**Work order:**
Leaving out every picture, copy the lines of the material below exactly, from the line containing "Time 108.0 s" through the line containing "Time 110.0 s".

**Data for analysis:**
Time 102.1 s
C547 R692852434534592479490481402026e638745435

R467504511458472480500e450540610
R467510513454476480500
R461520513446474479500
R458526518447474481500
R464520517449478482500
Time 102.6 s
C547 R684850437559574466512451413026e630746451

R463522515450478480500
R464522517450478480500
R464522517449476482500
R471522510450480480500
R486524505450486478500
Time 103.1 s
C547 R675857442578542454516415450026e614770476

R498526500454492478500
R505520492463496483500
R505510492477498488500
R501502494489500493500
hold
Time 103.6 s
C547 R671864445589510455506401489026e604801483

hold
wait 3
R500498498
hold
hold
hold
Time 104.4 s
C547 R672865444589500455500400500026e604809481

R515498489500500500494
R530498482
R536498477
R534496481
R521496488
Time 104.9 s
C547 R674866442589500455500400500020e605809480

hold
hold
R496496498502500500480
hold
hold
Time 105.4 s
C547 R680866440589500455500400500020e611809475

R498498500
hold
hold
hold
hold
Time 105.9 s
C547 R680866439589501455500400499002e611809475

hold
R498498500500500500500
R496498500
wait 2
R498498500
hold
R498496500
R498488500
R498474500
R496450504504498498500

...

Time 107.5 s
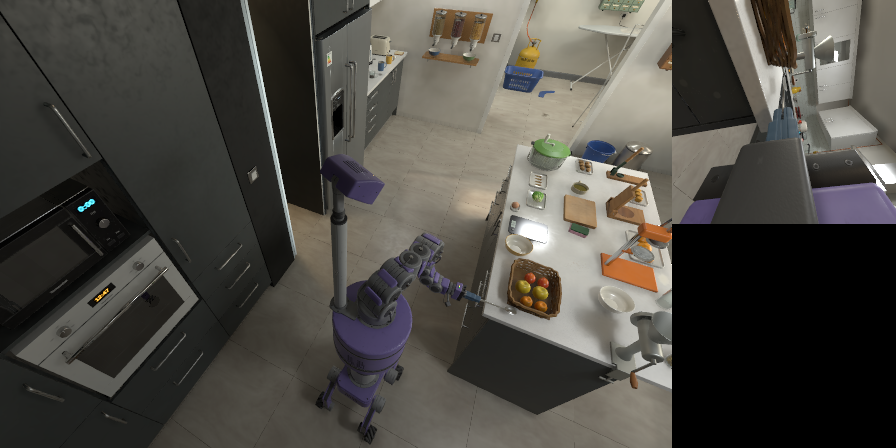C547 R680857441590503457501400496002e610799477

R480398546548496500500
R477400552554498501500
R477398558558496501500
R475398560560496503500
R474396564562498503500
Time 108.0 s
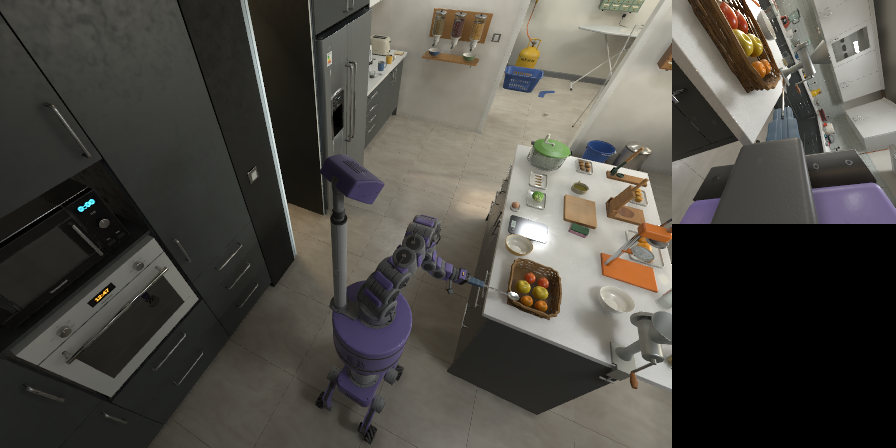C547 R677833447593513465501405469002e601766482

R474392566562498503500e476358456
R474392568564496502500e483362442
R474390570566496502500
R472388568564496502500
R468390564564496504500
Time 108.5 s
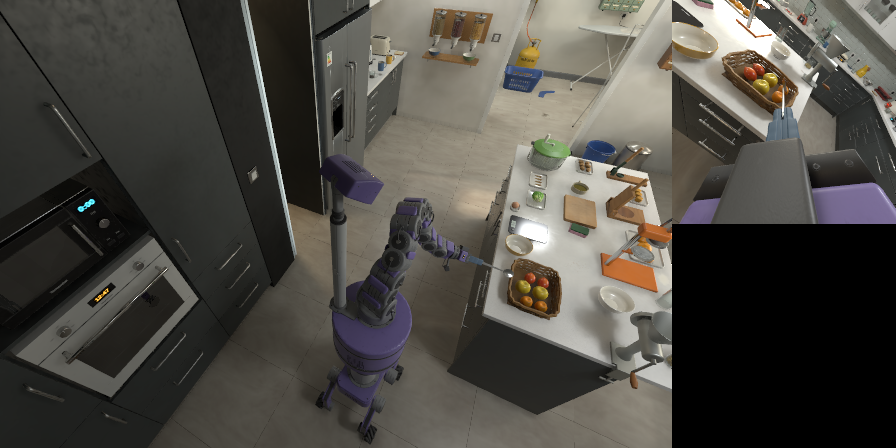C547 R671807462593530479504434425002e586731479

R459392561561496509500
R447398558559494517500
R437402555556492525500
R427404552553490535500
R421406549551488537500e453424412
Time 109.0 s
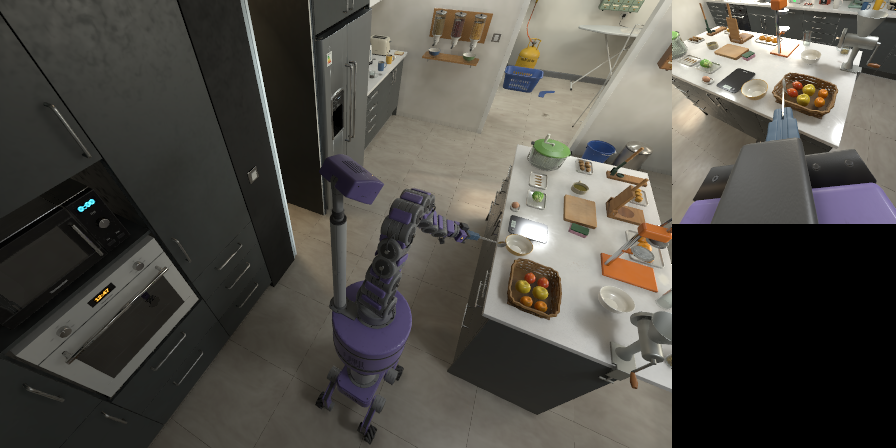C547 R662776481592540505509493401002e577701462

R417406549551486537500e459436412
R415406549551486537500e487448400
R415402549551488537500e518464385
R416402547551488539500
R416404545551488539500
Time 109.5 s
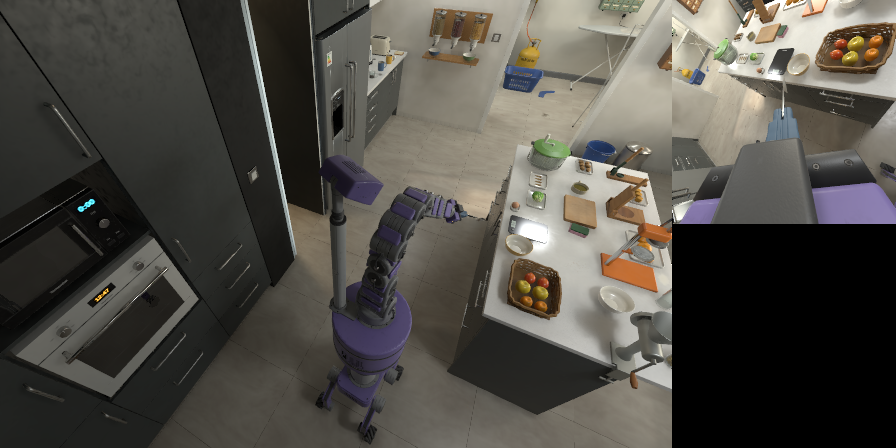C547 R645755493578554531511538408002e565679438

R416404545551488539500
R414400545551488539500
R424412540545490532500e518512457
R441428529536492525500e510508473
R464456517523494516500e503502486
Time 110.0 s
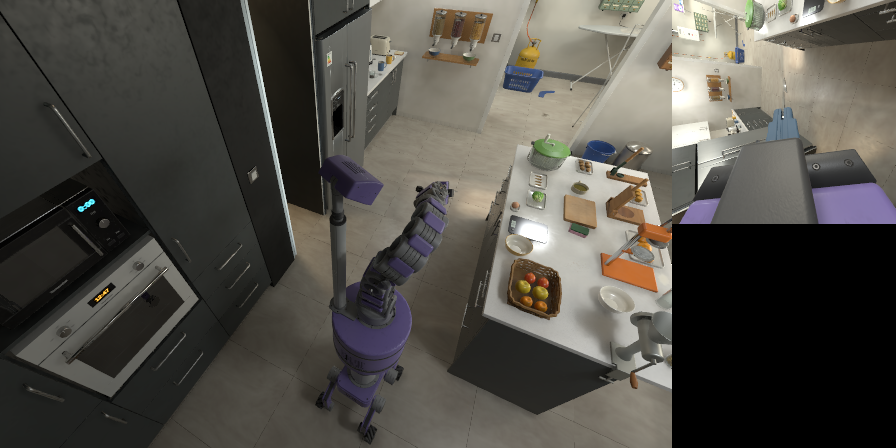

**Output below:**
Time 108.0 s
C547 R677833447593513465501405469002e601766482

R474392566562498503500e476358456
R474392568564496502500e483362442
R474390570566496502500
R472388568564496502500
R468390564564496504500
Time 108.5 s
C547 R671807462593530479504434425002e586731479

R459392561561496509500
R447398558559494517500
R437402555556492525500
R427404552553490535500
R421406549551488537500e453424412
Time 109.0 s
C547 R662776481592540505509493401002e577701462

R417406549551486537500e459436412
R415406549551486537500e487448400
R415402549551488537500e518464385
R416402547551488539500
R416404545551488539500
Time 109.5 s
C547 R645755493578554531511538408002e565679438

R416404545551488539500
R414400545551488539500
R424412540545490532500e518512457
R441428529536492525500e510508473
R464456517523494516500e503502486
Time 110.0 s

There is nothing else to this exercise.